Listen: Joe Louis Walker brings the blues to City Winery
by MARK GUARINO | Chicago Sun-Times
Like its title implies, “Hornet’s Nest” is a collection of songs that don’t aim for relaxed listening. The second album by blues guitarist Joe Louis Walker for Chicago’s Alligator label, and his 25th overall, Walker is not complacent when it comes to his sound: hard rock to gospel, his unusual background coming up in San Francisco’s psychedelic era suits them all.
“I love ‘Sweet Home Chicago’ but I can’t define myself by that song. I have to come up with my own ‘Sweet Home Chicago’ — That’s what really defines an artist,” he says.
Walker headlines City Winery Saturday, arriving a year after his induction into the Blues Hall of Fame in Memphis. His class included guitarist Earl Hooker, country yodeler Jimmie Rodgers, Chicago soul great Otis Clay, among others. The company is stellar, but it illustrates that defining the blues, past or present, is never easy.
“Hornet’s Nest” is proudly modern, designed to nest comfortably alongside anything from the Black Keys or Jack White’s latest incarnation.
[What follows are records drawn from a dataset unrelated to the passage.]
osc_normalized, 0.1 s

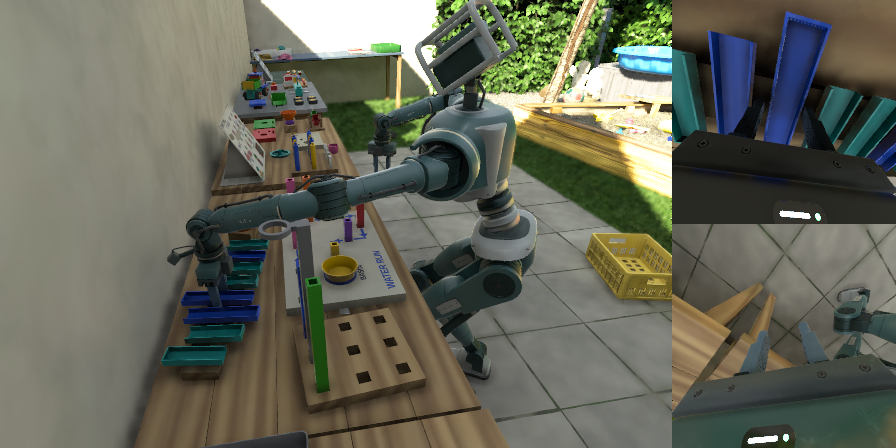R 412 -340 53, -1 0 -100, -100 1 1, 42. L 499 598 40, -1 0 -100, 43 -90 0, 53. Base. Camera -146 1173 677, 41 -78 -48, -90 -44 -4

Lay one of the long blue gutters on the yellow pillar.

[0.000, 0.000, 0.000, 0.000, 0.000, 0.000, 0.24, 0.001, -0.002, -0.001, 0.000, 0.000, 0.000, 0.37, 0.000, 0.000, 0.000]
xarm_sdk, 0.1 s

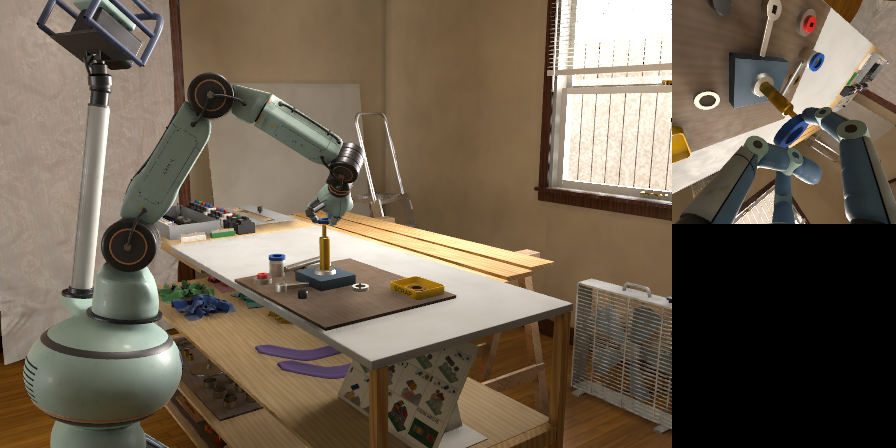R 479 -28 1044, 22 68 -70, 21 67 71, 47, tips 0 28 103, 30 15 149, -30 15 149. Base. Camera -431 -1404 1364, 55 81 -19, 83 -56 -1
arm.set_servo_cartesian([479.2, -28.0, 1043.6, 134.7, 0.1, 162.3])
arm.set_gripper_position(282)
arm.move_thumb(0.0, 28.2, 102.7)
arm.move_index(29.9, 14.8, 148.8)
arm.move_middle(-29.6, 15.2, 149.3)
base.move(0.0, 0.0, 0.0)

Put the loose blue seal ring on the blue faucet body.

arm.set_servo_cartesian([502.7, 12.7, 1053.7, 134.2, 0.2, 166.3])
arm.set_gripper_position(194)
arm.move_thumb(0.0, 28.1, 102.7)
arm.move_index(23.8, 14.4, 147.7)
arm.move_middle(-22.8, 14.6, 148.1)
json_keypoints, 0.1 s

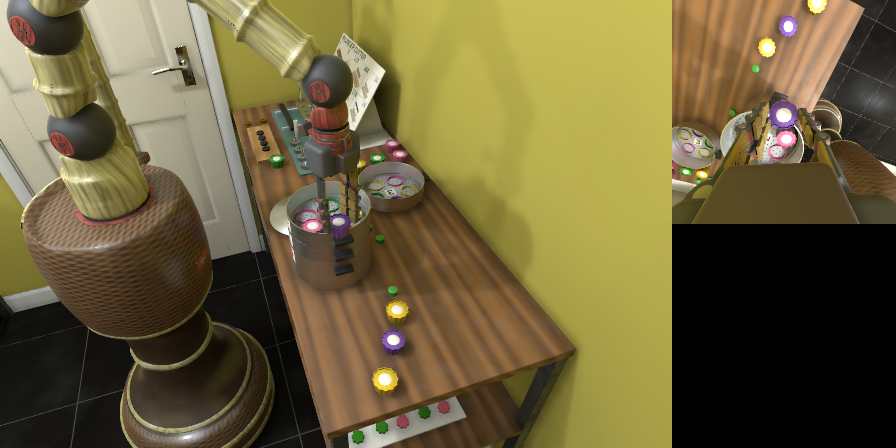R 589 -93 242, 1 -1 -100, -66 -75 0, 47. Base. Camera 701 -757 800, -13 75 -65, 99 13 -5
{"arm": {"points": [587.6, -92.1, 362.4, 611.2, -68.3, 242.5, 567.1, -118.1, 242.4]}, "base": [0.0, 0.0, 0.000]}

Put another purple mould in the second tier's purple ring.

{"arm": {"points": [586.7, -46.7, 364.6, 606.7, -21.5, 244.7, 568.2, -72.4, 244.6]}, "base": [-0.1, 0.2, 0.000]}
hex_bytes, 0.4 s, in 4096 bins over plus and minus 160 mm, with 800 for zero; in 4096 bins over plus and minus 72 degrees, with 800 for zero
Walker’s voice demands attention: Scorching, imploring, always commanding, it leads this dynamic album along with his heavy guitar fills that lay the ground work for horn-peppered soul, Memphis soul, gospel harmony, and — on the song “Not in Kansas Anymore” — a vortex of power chords and funk.
Walker, 64, grew up in the Fillmore district of San Francisco to a father who worked home construction but came home to a record collection he played for his son. “That was his release,” Walker remembers. “Eating cornbread, drinking buttermilk, and teaching me the blues.”
He had older cousins who were in the Brougham Brothers, a band that played sock hops, weddings and private parties. By age 16, Walker moved out the house, got his musicians union card to join the band, and started his professional career.
This was 1962 and “the hippies hadn’t gotten there yet,” he says. From a battle of the bands to gigs at the Fillmore Auditorium to a regular gig at The Matrix, a mainstay club in town. (“I saw James Brown before he got a brand new bag,” he says.) Walker spent the decade playing blues and R&B hits of the day to eventually sharing bills with acts as diverse as the Grateful Dead, Ike Turner, Ornette Coleman, Howlin’ Wolf, and Jefferson Airplane.
“The music was the conduit for bringing all kinds of people together,” he remembers. “Everybody was touched by it because people became a little more tolerant of other people. You’d see people coming from places like Chicago and New York, people wanting to leave uptight surroundings and being able to just literally let their hair down. Unfortunately all good things come to an end.”
One of those people from Chicago was Michael Bloomfield, the teenage guitar prodigy from Glencoe who honed his skills in Hyde Park, eventually becoming the driving force behind the Paul Butterfield Blues Band, a first generation integrated blues band which ended up backing up Bob Dylan when the protest singer transitioned to rock.
Bloomfield fled that scene with a distaste for pop culture, but when he arrived in San Francisco, he hit the ground teaching others what he knew of the blues, reversing the trend he originated when apprenticing under Big Joe Williams, Muddy Waters, and others back home. “You couldn’t touch him with a six-foot pole and the records prove it,” he says. Walker’s friendship with Bloomfield influenced the former guitarist’s music and they shared an apartment until Bloomfield’s 1981 death. Today, Walker says the experience showed him that music has never followed a neatly transcribed path.
“Nobody ever comes up in a vacuum, no one gets dropped down from the sky. Lester Young didn’t just show up, he played with Count Basie. John Coltrane didn’t come up with ‘A Love Supreme’; he played with Miles Davis. That’s what Michael had — He was able to learn from Muddy and then relay that to me. It crossed all kinds of color lines, all kind of monetary lines,” he says.
Eventually, Walker dedicated himself to gospel music for a 10-year period, but for the last 20-plus years has played music that has melded all his influences. Now living in Hyde Park, N.Y., a Hudson River community, and performing internationally, he says he is living proof of the boundless potential of blues.
“I try to play music I can hang my hat on, but then a minute later another door opens up musically,” he says. “That’s how I got interested.”